I'd never seen him so livid. This was a man who'd never raised a hand to me or my mother in all his time with us. He was a cool customer, level-headed, like Andy Griffith with biceps.
"I've got a mind to get my nail gun and fix your balls to the flipping Civil War monument, Cavenaugh!"
Cy never did tell me how he tracked me down that night. Instead, we had driven all the way home with me hugging my knees in the back of his squad car, totally miffed.
Mom had been livid with me, too, of course. Even though I was over eighteen, she was determined I would not go through college as a single mother juggling two jobs and an infant daughter like she had done.
The story of "Bad Chief Leroy Brown" and his nail gun kept me celibate and single through the first two years of junior college. Any future comers interested in doing the no-pants-dance with good old Chloe had to wait until I saved up enough to make the leap to a four-year school.
I kind of recall not talking to Cy for the rest of that summer, actually.
Of course, the other reason I avoided Cy had to do with something else that happened later that same summer.
I had joined the girl's intramural soccer team as a way of keeping in training and possibly landing some scholarship money for my eventual transition to a University.
And one day, after a very intense and gruelingly hot practice, I walked in on "my parents."
I was covered in dirt, sweat, my hair sticking to the collar of my grass-stained uniform.
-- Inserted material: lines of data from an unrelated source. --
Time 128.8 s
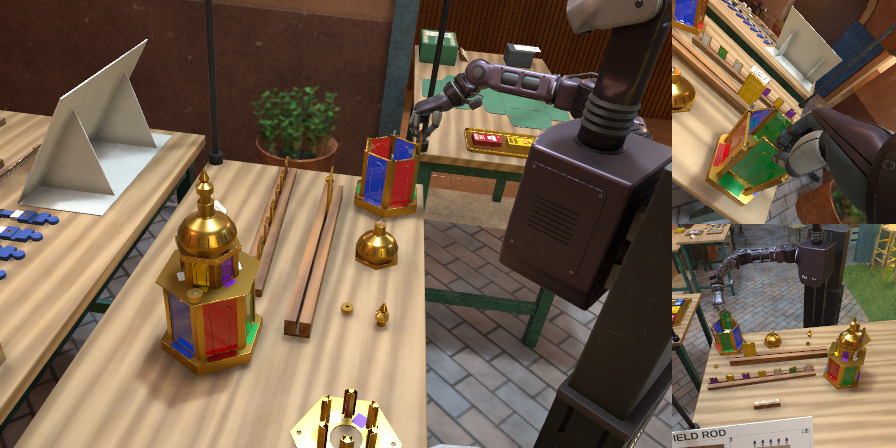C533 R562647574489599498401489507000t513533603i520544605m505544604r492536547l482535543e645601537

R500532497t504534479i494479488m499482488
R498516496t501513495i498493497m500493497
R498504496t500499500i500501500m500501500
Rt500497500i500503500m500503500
All I wanted was to ditch my uniform in the wash before heading to the bathroom for a hot shower.
I passed by the den, where suddenly I heard sounds of hips slapping thighs and mom yipping like an excited pomeranian.
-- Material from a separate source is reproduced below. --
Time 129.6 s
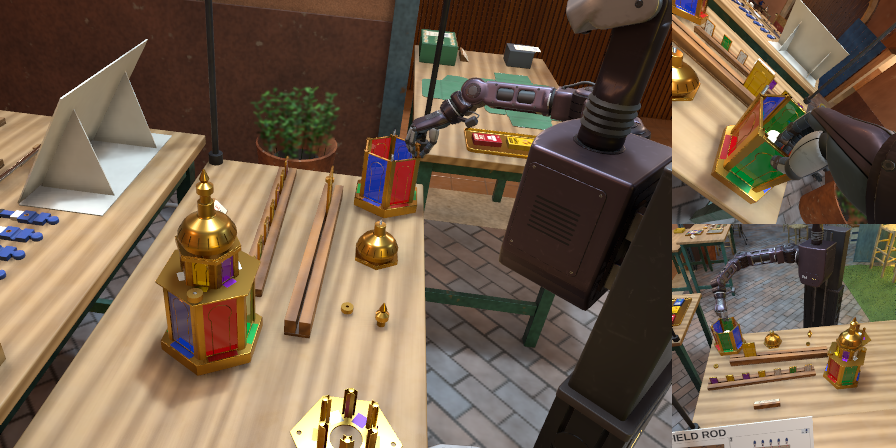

I inched a glance around the door to find Cy, still in his uniform shirt, and mom, her house-showing skirt and blazer combo pulled up to her waist, as he corkscrewed into her.
I felt my eyes widen at the sight of the two of them together and realizing I was in nothing but a sports bra and panties, I beat a hasty retreat to my room. I dressed quickly in a spare uniform and then snuck downstairs to make a loud and pronounced entrance into the house. "Anybody here? I'm home!"
I'll never forget Cy appearing in the hallway a few moments later, tucking his shirttails into his uniform pants. He cooly ran his fingers through his dark black hair. "Hey, Kiddo," he smiled. "How was practice?"
He took in my flushed face and messy knees but puzzled over the cleanliness of my uniform.